Introduction: The widely-used, tamoxifen-inducible, smooth muscle (SM)-specific Cre, Myh11-CreER^T2 , suffers from two disadvantages: 1) it is carried on the Y-chromosome and thus only effective for gene deletion in male mice, and 2) it recombines in both vascular and non-vascular SM, potentially leading to unwanted or confounding gastrointestinal phenotypes. Here, we tested the effectiveness of a new, SM-specific Cre, based on the integrin α8 promoter (Itga8-CreER^T2 ), that has been recently developed and characterized, to assess the effects of Cav1.2 deletion on mouse lymphatic SM function.

Methods: Cav1.2 (the L-type voltage-gated calcium channel) is essential for lymphatic pacemaking and contraction and its deletion using either Myh11-CreER^T2 or Itga8-CreER^T2 abolished spontaneous lymphatic contractions. Mouse lymphatic contractile function was assessed using two ex vivo methods.

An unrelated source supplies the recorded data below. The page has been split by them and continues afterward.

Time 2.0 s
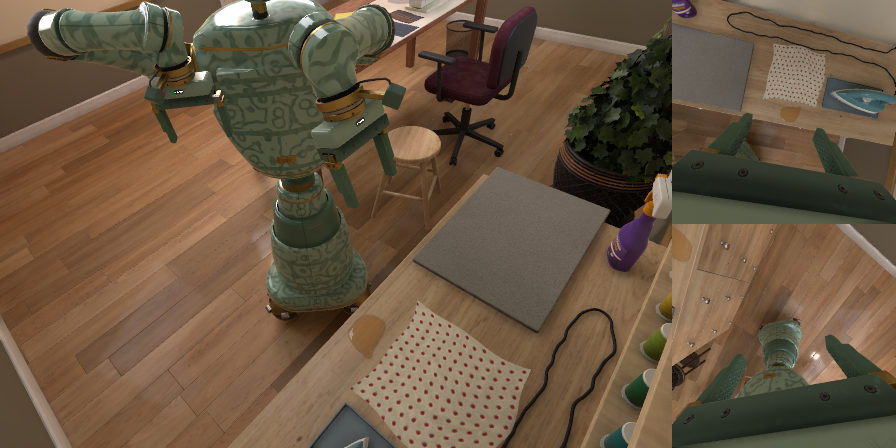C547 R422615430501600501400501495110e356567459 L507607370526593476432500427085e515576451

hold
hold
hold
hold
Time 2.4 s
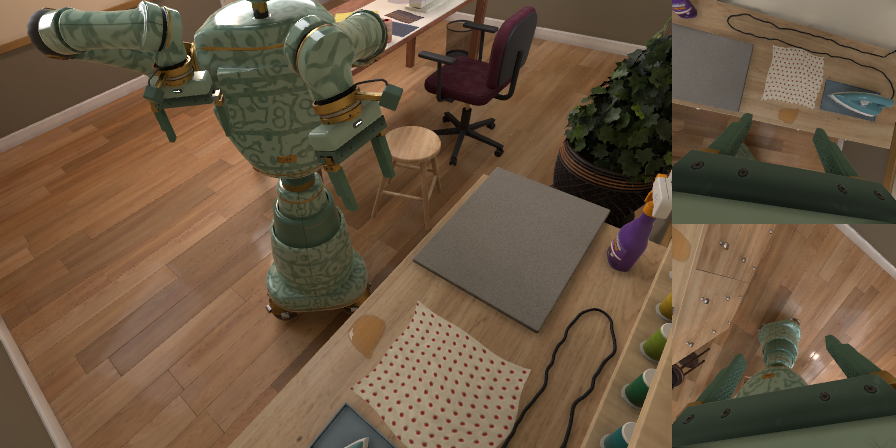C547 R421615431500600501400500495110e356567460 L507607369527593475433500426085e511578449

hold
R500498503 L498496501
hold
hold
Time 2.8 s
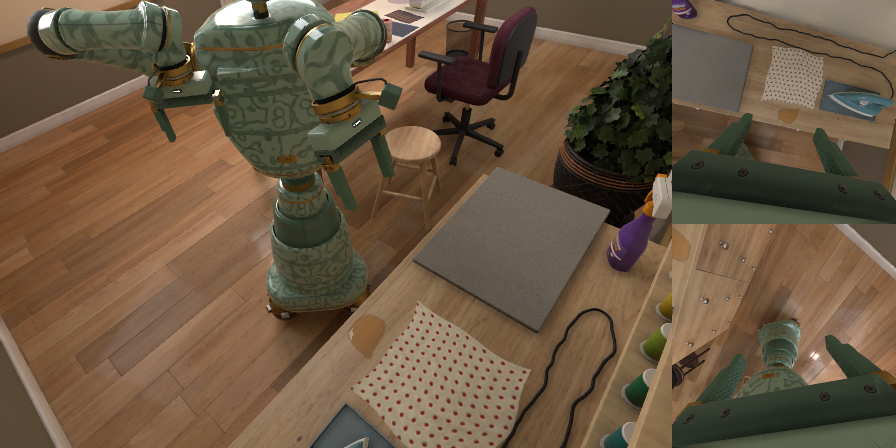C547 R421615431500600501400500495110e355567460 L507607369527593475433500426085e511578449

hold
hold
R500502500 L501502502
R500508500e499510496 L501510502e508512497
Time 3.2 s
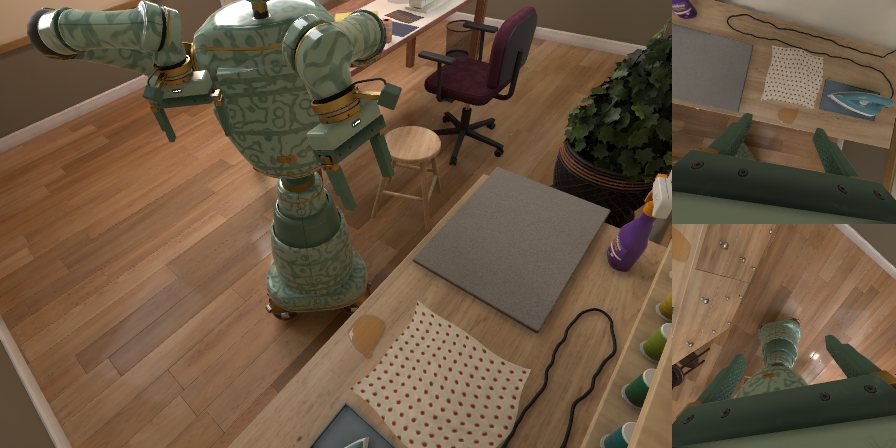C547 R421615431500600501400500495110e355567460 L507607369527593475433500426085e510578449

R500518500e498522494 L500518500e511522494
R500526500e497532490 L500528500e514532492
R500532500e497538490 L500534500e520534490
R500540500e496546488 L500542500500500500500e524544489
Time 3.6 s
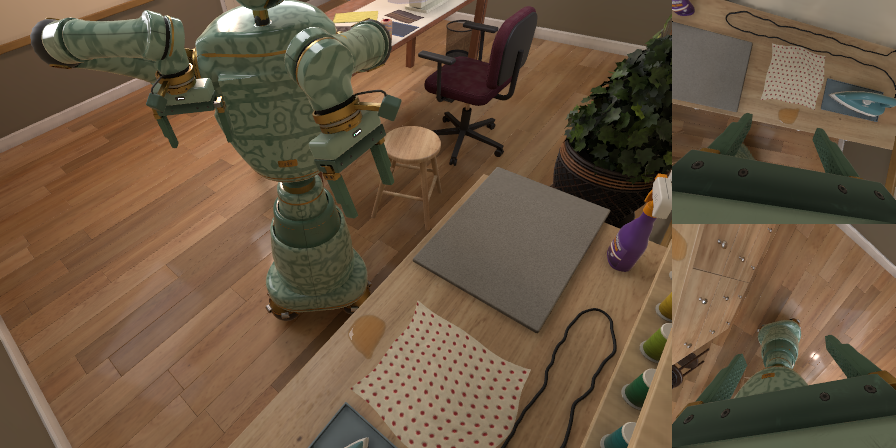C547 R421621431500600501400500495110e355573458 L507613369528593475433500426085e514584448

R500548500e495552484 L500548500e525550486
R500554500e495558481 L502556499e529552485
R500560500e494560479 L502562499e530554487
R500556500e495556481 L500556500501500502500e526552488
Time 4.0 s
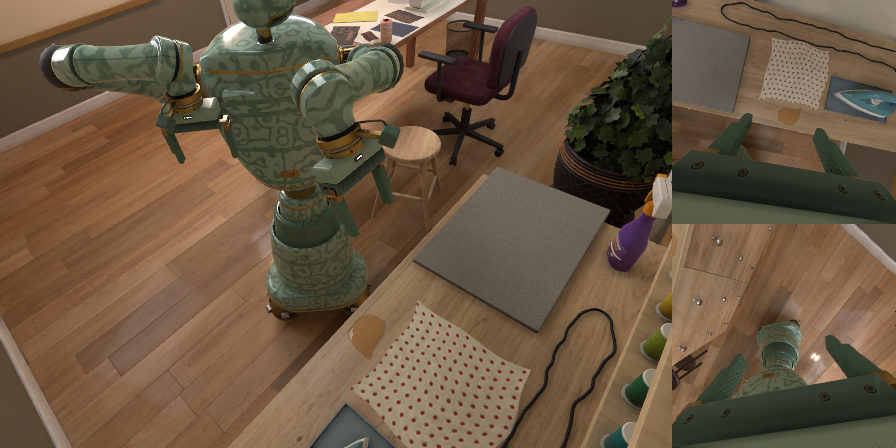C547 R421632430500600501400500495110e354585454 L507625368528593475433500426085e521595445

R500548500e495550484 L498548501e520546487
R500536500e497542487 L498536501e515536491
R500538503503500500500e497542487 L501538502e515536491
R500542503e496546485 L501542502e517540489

Results: Myh11-CreER^T2 ; Cav1.2 ^f/f mice died of gastrointestinal obstruction within 20 days of the first tamoxifen injection, preceded by several days of progressively poor health, with symptoms including weight loss, poor grooming, hunched posture, and reduced overall activity. In contrast, Itga8-CreER^T2 ; Cav1.2 ^f/f mice survived for >80 days after induction and were in normal health until the time of sacrifice for experimental studies. Cav1.2 deletion was equally effective in male and female mice.

Discussion: Our results demonstrate that Itga8-CreER ^T2 can be used to effectively delete genes in lymphatic smooth muscle while avoiding potentially lethal visceral myopathy and allowing comparative studies of lymphatic contractile function in both male and female mice.